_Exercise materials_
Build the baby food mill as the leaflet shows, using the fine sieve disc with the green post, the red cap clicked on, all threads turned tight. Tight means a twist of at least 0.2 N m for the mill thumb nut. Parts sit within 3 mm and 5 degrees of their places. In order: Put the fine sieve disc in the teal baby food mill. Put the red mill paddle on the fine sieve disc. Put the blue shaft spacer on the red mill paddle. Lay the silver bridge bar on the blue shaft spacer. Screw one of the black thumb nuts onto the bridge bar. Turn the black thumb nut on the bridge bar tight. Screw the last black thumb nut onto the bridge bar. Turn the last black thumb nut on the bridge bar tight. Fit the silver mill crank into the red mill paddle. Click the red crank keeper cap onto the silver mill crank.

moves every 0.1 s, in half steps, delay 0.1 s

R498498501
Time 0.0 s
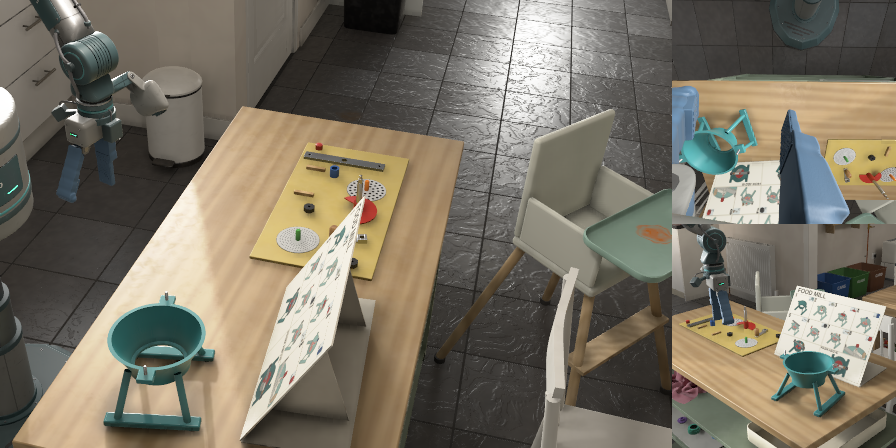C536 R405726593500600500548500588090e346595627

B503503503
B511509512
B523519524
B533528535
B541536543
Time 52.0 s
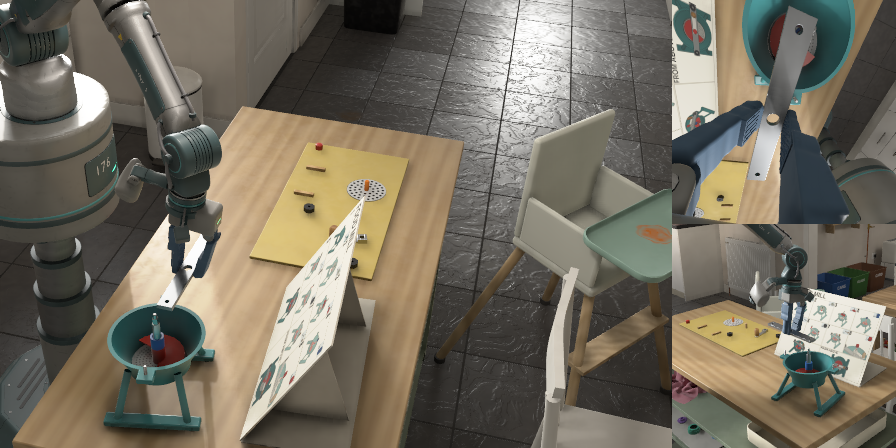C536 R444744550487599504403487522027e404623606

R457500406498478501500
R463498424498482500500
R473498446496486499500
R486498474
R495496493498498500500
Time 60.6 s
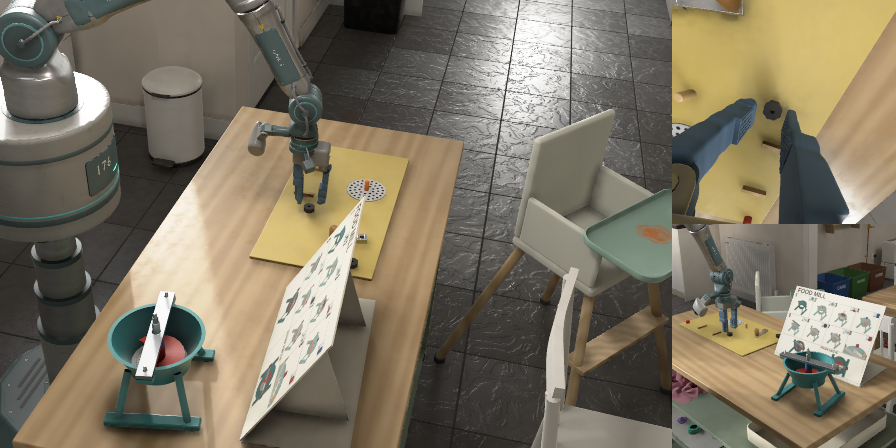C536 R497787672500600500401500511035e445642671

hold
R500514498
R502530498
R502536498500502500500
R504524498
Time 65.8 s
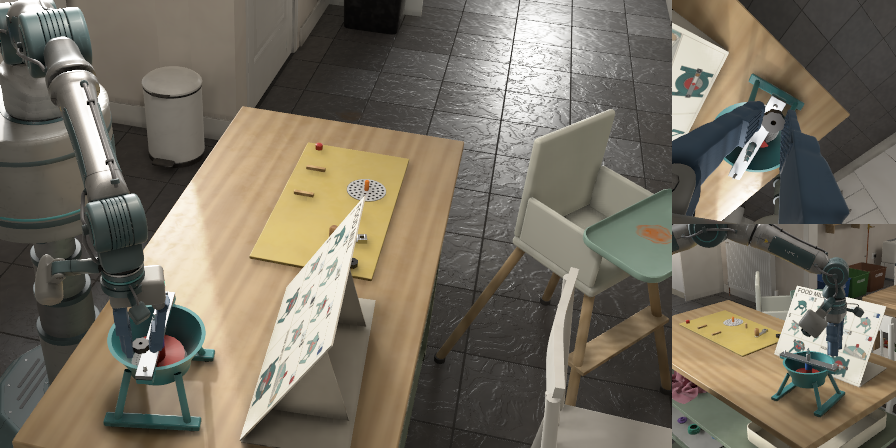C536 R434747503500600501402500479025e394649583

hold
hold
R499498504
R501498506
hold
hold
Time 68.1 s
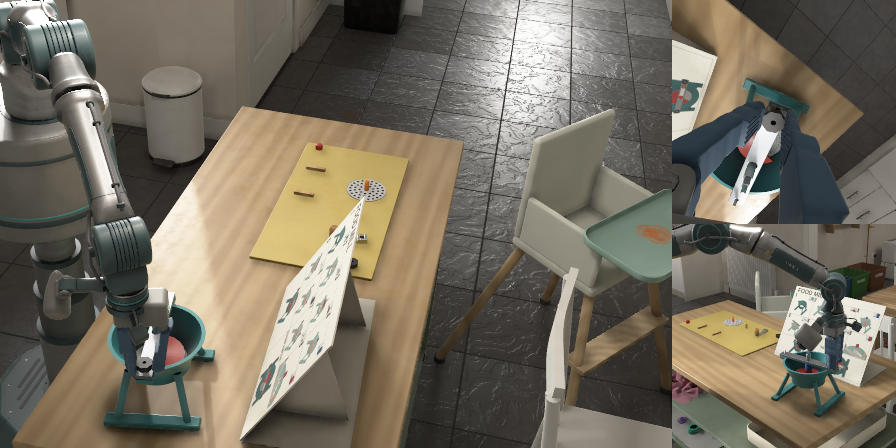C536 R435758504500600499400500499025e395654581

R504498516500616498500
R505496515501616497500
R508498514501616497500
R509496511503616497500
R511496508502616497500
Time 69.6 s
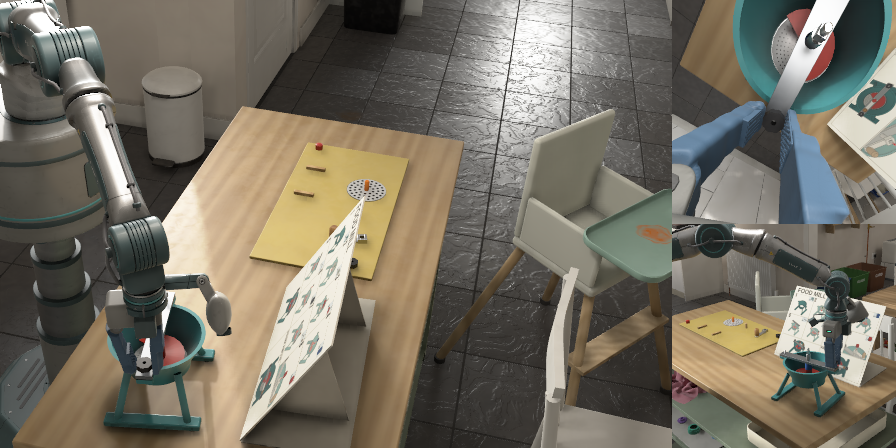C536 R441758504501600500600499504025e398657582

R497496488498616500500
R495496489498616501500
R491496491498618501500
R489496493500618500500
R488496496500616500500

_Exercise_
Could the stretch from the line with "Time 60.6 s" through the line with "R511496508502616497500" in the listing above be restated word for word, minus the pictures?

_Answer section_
Time 60.6 s
C536 R497787672500600500401500511035e445642671

hold
R500514498
R502530498
R502536498500502500500
R504524498
Time 65.8 s
C536 R434747503500600501402500479025e394649583

hold
hold
R499498504
R501498506
hold
hold
Time 68.1 s
C536 R435758504500600499400500499025e395654581

R504498516500616498500
R505496515501616497500
R508498514501616497500
R509496511503616497500
R511496508502616497500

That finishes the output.